DRT walked from 23,479 violations (iter 0) → 0 (iter ~30) on a 10-macro hand-placed layout; total flow ~56 min.

Other workarounds kept

SKIP_CTS_REPAIR_TIMING=1 — the ODB-1200 split-load bug fires during CTS even with the new layout; same workaround as gemmini / NyuziProcessor / bp_quad.

SYNTH_MEMORY_MAX_BITS=16384 — needed because yosys still emits a $mem cell for the FF-implemented importvector (ram_style="registers" prevents inference but not the cell).
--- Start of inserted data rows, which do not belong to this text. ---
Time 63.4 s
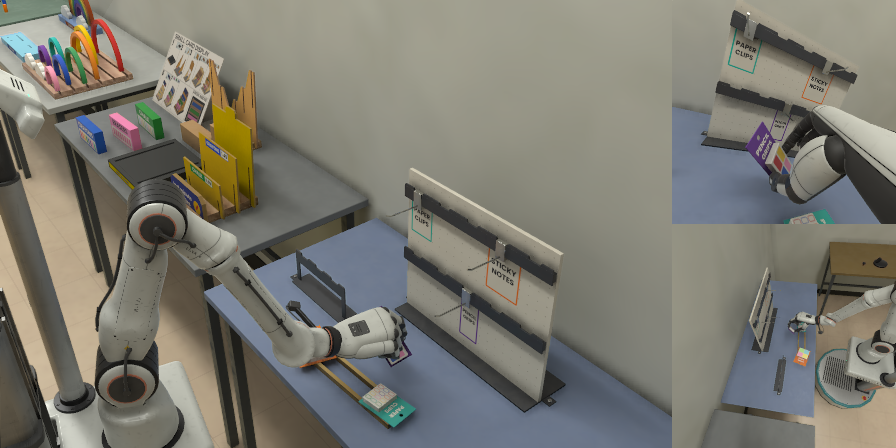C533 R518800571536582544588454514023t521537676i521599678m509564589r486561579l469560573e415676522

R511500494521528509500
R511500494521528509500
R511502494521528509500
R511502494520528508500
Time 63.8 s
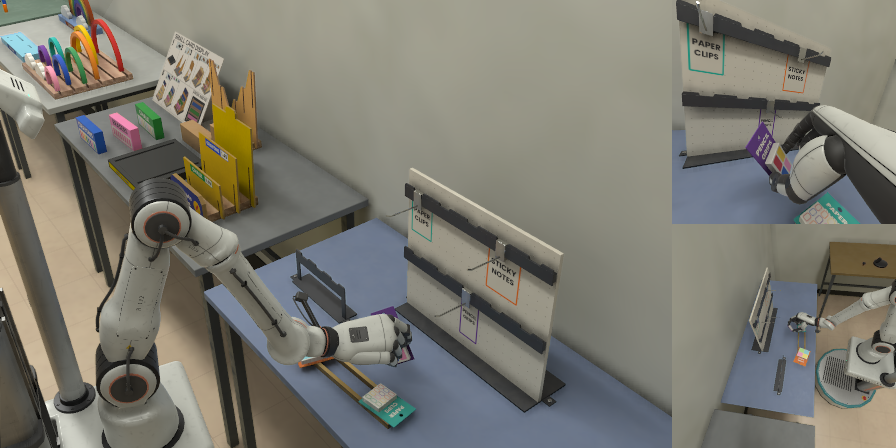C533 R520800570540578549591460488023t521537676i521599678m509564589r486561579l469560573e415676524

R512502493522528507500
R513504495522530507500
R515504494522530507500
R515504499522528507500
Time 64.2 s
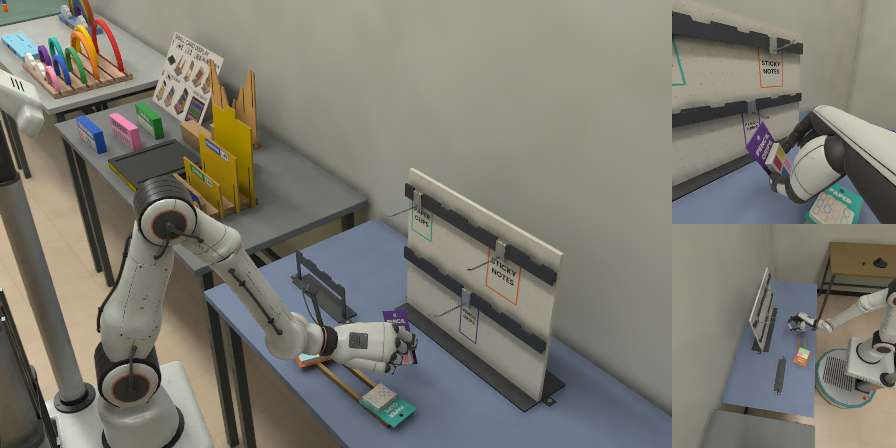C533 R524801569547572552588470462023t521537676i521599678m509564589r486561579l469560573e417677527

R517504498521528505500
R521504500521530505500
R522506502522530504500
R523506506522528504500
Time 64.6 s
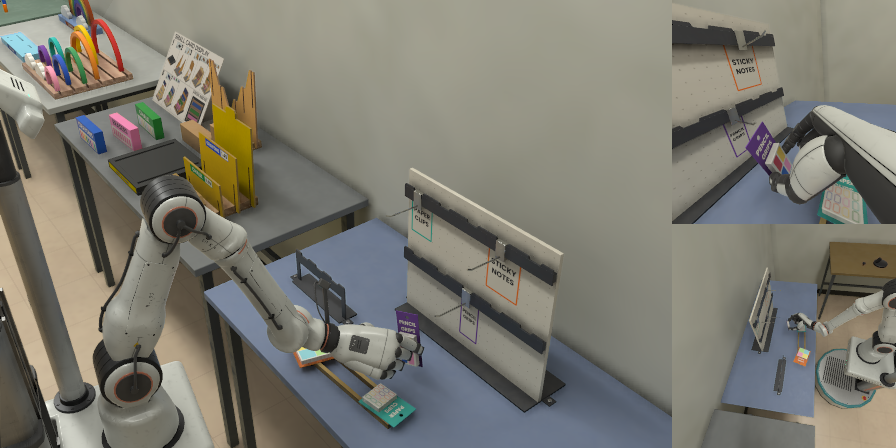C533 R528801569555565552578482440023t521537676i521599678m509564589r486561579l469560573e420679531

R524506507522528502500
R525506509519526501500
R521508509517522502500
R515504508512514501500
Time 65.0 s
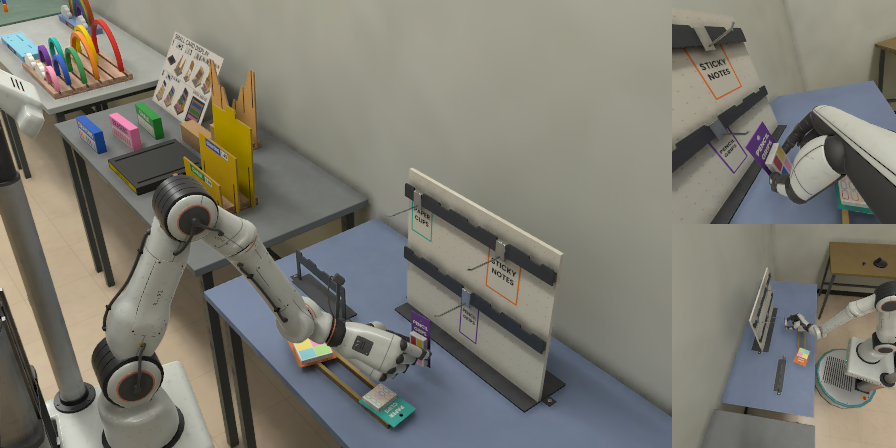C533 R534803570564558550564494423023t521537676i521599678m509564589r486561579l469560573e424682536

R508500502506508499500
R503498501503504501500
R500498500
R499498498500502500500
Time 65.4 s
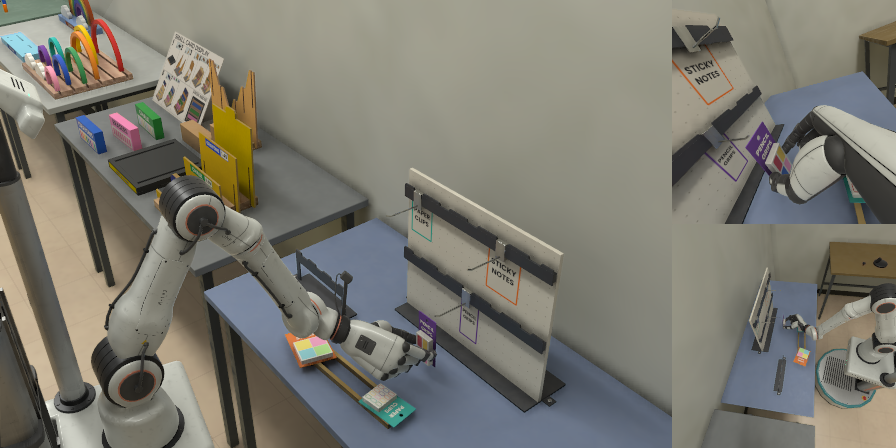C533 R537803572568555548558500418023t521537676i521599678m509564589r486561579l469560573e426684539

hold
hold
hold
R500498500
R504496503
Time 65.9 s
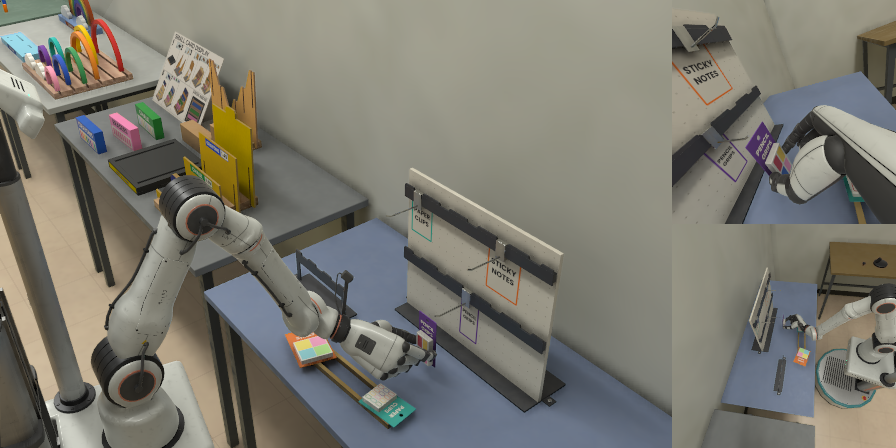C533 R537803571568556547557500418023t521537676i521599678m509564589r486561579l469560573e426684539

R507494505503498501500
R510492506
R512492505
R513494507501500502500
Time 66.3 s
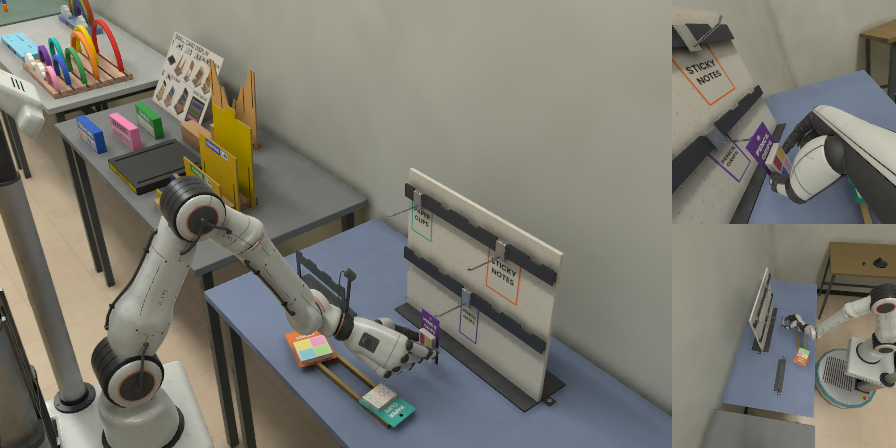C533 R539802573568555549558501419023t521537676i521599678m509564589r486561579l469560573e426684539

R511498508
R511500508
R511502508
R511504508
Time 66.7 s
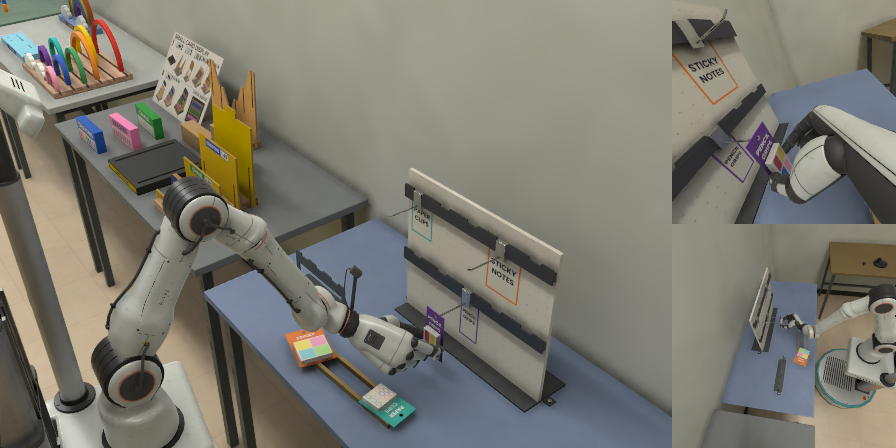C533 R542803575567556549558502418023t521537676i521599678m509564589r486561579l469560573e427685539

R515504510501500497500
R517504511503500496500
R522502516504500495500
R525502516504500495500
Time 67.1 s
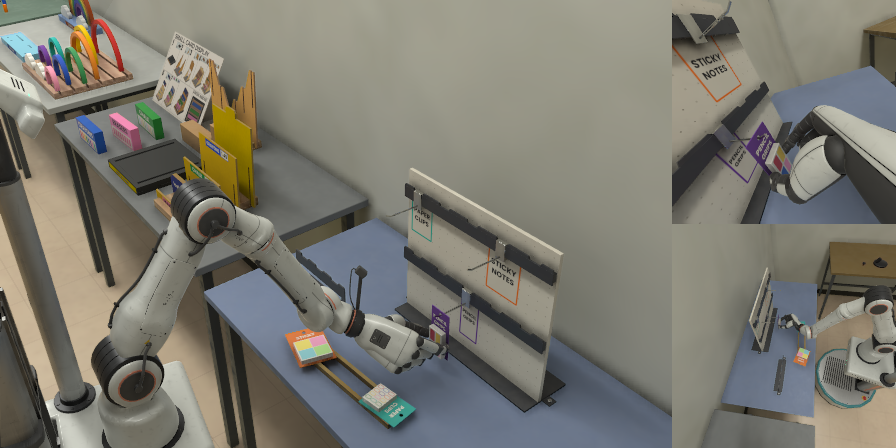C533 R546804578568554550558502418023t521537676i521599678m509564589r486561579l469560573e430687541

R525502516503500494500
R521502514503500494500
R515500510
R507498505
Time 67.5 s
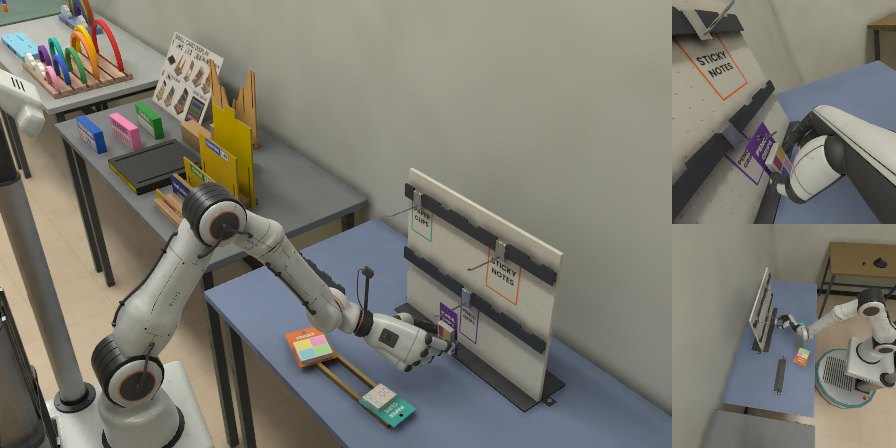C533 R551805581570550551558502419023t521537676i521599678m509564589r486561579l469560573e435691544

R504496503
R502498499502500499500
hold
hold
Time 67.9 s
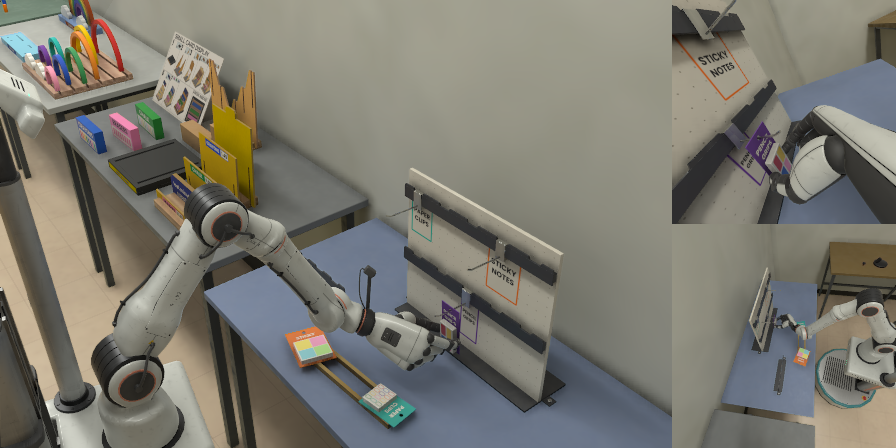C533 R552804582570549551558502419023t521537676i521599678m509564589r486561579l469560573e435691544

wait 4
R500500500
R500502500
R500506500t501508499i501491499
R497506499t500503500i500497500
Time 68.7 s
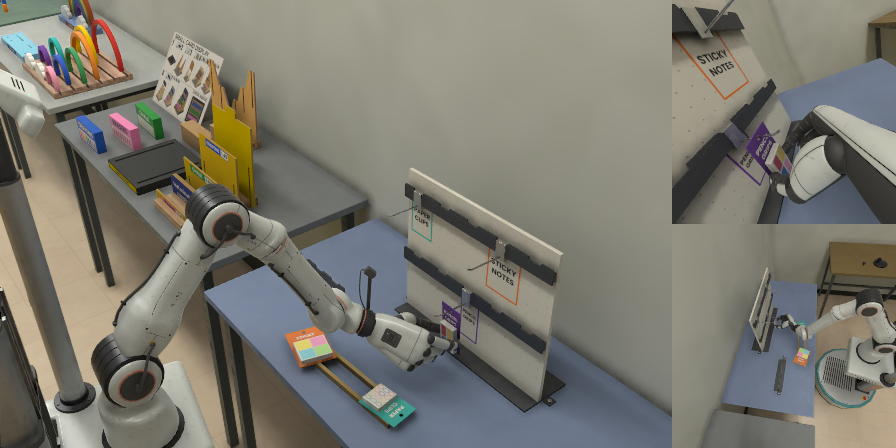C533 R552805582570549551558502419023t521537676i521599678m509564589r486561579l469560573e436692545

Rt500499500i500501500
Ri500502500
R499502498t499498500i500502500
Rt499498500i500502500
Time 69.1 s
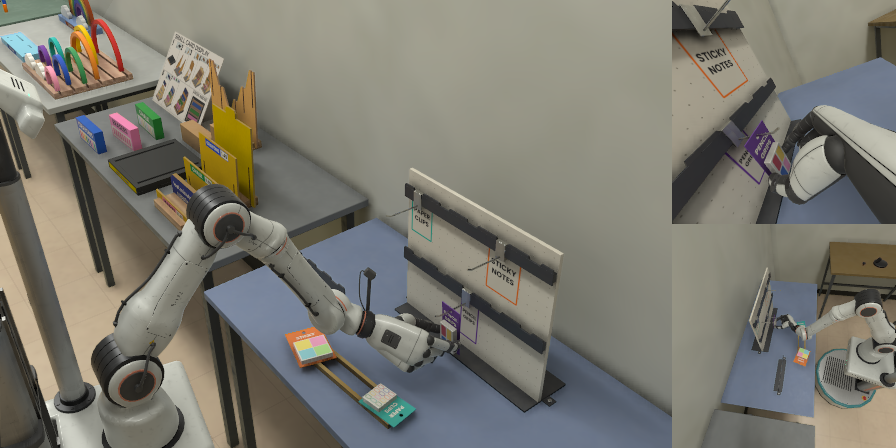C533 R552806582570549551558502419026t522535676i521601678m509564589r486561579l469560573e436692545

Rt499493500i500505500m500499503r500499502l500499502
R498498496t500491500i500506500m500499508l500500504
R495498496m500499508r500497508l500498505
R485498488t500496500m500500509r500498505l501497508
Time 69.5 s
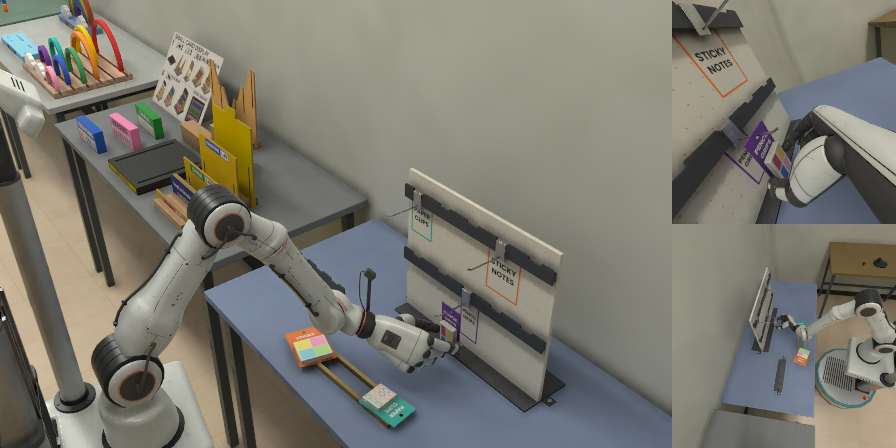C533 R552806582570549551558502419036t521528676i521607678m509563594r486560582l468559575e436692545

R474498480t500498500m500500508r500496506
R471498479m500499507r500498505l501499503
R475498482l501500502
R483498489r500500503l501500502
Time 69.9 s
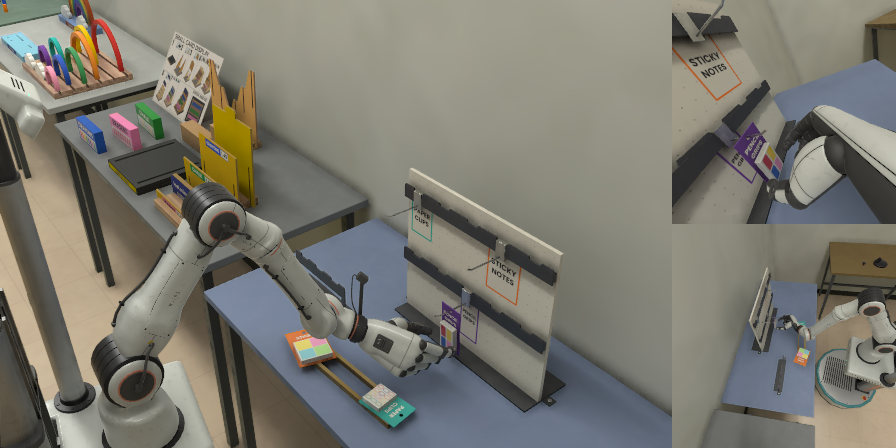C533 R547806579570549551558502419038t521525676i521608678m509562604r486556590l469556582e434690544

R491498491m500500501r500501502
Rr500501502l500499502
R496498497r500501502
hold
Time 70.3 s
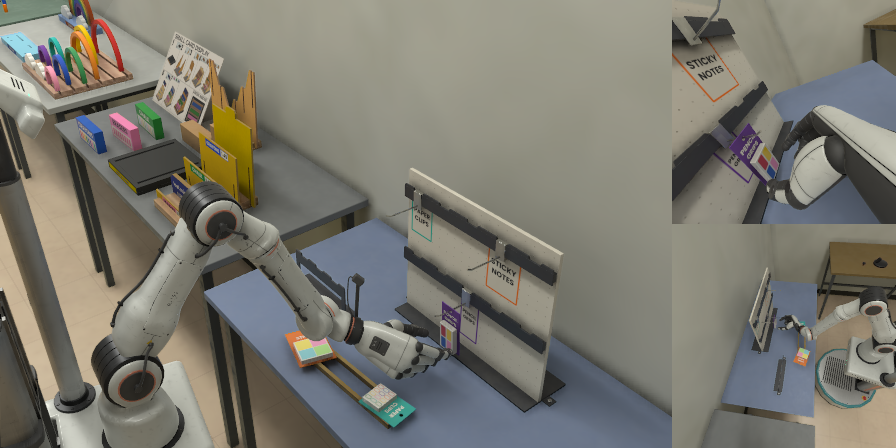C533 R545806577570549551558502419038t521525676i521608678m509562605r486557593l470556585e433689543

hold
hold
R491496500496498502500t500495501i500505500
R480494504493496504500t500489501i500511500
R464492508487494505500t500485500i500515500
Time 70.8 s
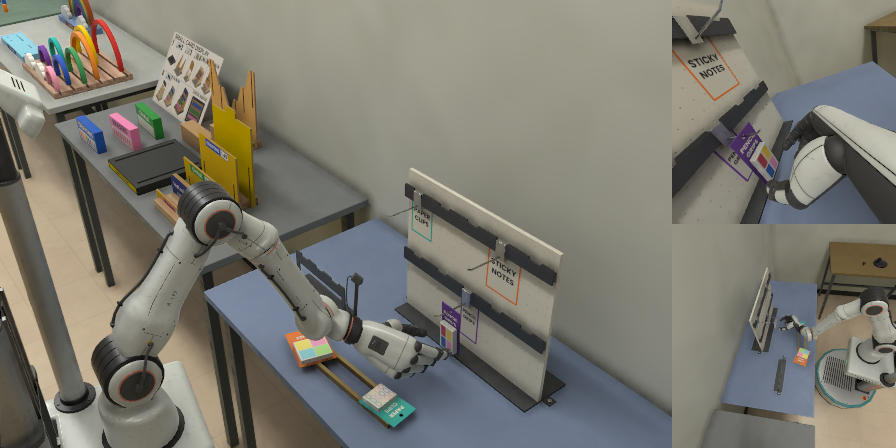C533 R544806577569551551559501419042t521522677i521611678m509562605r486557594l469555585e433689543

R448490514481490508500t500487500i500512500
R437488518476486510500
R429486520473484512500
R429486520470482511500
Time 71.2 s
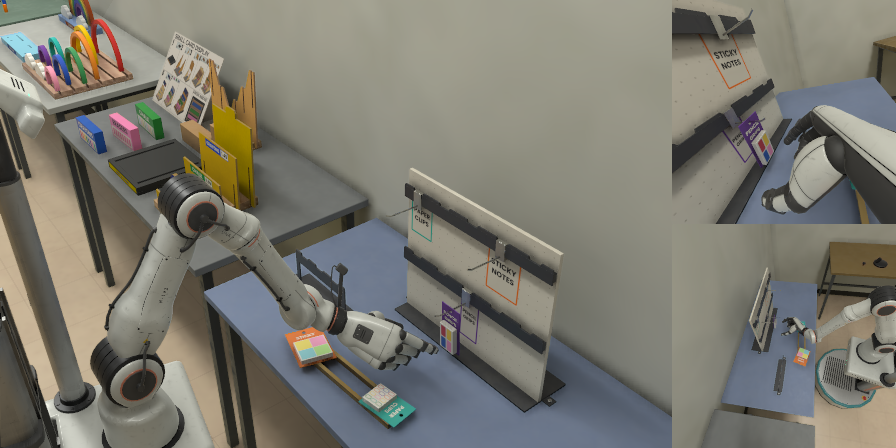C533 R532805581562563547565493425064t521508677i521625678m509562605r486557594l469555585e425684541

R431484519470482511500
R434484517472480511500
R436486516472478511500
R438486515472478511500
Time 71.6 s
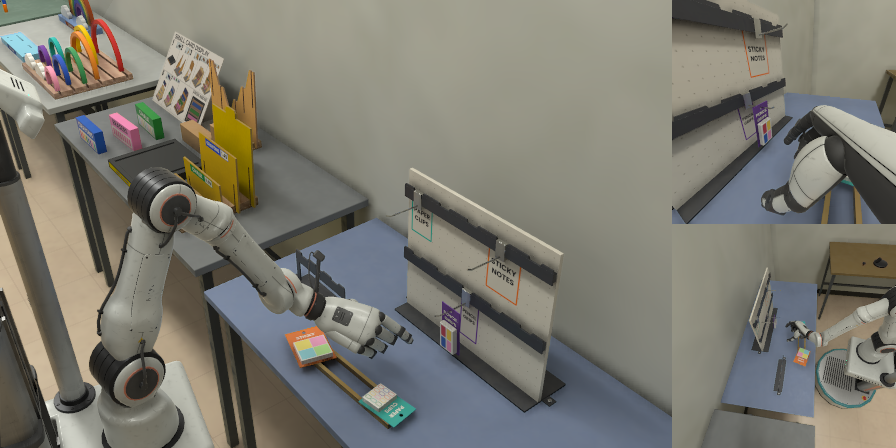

mguthaus added 3 commits May 12, 2026 10:23
Replace the 3 monolithic ternip SRAMs with 18 smaller banks (sharing 2
new macro types) and update the pipelined_mem wrapper to instantiate
them with proper bank-select / data-slice logic:

  vector_registers.pipelined_mem (16 x 4096) -> 8 x fakeram7_512x16   depth-banked
  tmatmul.exportvector           (16 x 1024) -> 2 x fakeram7_512x16   depth-banked
  tmatmul.importvector           (1024 x 16) -> 8 x fakeram7_16x128   width-banked

Both new macros are generated by designs/src/ternip/dev/gen_fakeram.py;
the SRAM_SIZES list is updated accordingly.  The depth-banked design
uses bank_sel = request_addr[high bits] to one-hot the ce_in lines,
and muxes rd_out using request_addr_q2 (aligned with the SRAM's 1-cycle
read latency).  The width-banked design slices request_w_data and
concatenates rd_out across banks.

Macro count goes 3 -> 18 (8 + 2 + 8), total macro area goes 60_109 -> 49_438
um^2 (-18%), per-macro pin count drops by 8-16x compared to the
1024-wide importvector.

Drop macro_placement.tcl -- with 18 macros, hand placement is no longer
practical; let RTLMP handle it.  CORE_UTILIZATION 45 -> 30 (more
breathing room for distributed macros), MACRO_PLACE_HALO 20 -> 8.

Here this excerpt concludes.